Да, уж, деточка, оставь вопрос о канонизации церкви. Там, знаешь ли, суровая процедура, которую на соплях не пройти. Там слезы должны быть подлинными и от горя, и от радости, и от просветления.
…Я надеваю шубу, теплый шарф и перчатки и медленно иду по зимнему Замоскворечью в сторону улицы Пятницкой, номер 17/4; я вдыхаю ледяной воздух и смотрю на белое, словно фарфор, в голубоватых просветах небо. Я обращаюсь ко всем этим материям с дурацкой просьбой — дать мне какую-нибудь, самую крохотную возможность почувствовать Лизу, ощутить, что она все еще здесь есть… Мне навстречу бежит девочка с маленькой собакой. Девочка смеется, и я сквозь слезы улыбаюсь в ответ. Красное, морозное солнце садится за красную колокольню. Я покупаю кофе в пекарне, где всегда покупала его по дороге к Лизе, выхожу на улицу и смотрю на закат. Мир, подернутый влагой, слегка расплывается и становится холоднее. Небо темнеет. Церкви начинают звонить. Я допиваю кофе и, кутаясь в шубу, в одиночестве отправляюсь домой.
Январь 2017, Москва
Бли-и-ин! Что же и цветочка на могилку подруге на кладбище не снесла, кофе-то надо было там попить, поджидая чудес, чтобы ожидаемую святость доказать…

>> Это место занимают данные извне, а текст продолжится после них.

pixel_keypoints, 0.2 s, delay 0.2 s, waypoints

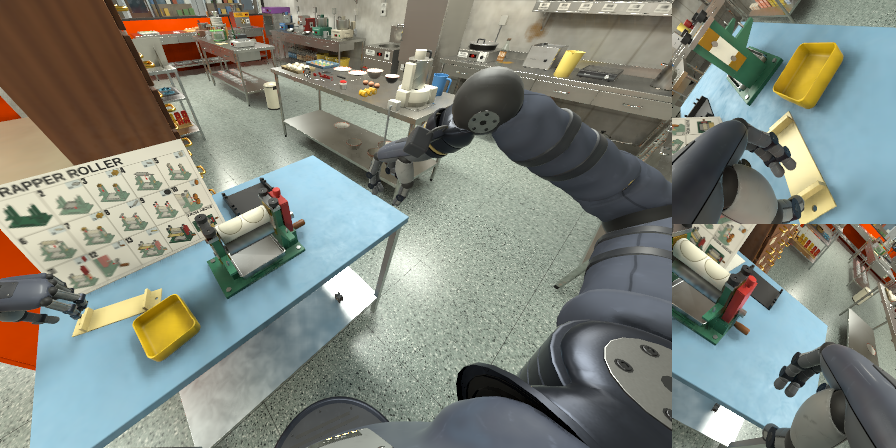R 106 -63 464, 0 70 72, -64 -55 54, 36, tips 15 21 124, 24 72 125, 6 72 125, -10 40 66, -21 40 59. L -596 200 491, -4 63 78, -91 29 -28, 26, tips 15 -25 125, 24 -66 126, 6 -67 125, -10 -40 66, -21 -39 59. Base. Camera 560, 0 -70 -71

Что-то поплакать не получилось, просветленной грусти не наступило. Наоборот впала в грех гневливости и злословия. Автор! Не пиши! Только душу смущаешь и пробуждаешь дурные чувства. А это нехорошо.
3 комментария
Спасибо! Практически ржал над текстом журналюшки. Особенно повеселил пассаж про трубный глас и ядерный взрыв, который не услышать. Ну да, глас божий или ангельский, надо полагать, даже глухие слышать могут. А ядерный взрыв, случившийся рядом, действительно, не услышать. Разница в скорости звуковой и световой волны. От вспышки вблизи, как показала практика применения этой мерзости в Японии, остается только тень на стене.
Прекрасный разбор с применением двух инструментов — трех уровней мышления и технической деталировки. Высший пилотаж, спасибо!
Странная защита у журналистки, смахивает на глубокие сожаления о закрывшейся перед носом дверью и потере теплого места. Специалистка «открывать двери высоких кабинетов» и «коридоров» таки померла. Но, мне кажется или действительно с героев И.А.Д пытаются образ строить?
И.А. Дедюхова «Повелительница снов», Глава 17. ВИКТОР ПАВЛОВИЧ, ВИТЕНЬКА, ВИК…
Слушайте, Жоржик, вы прям глаза открываете на суровую действительность. Может доктор Лиза где-то неудачно дверь ногой открыла?
Зря, конечно, доктор Лиза «брала пример» с Ирины Анатольевны. Это надо делать только находясь на тех же незыблемых нравственных позициях.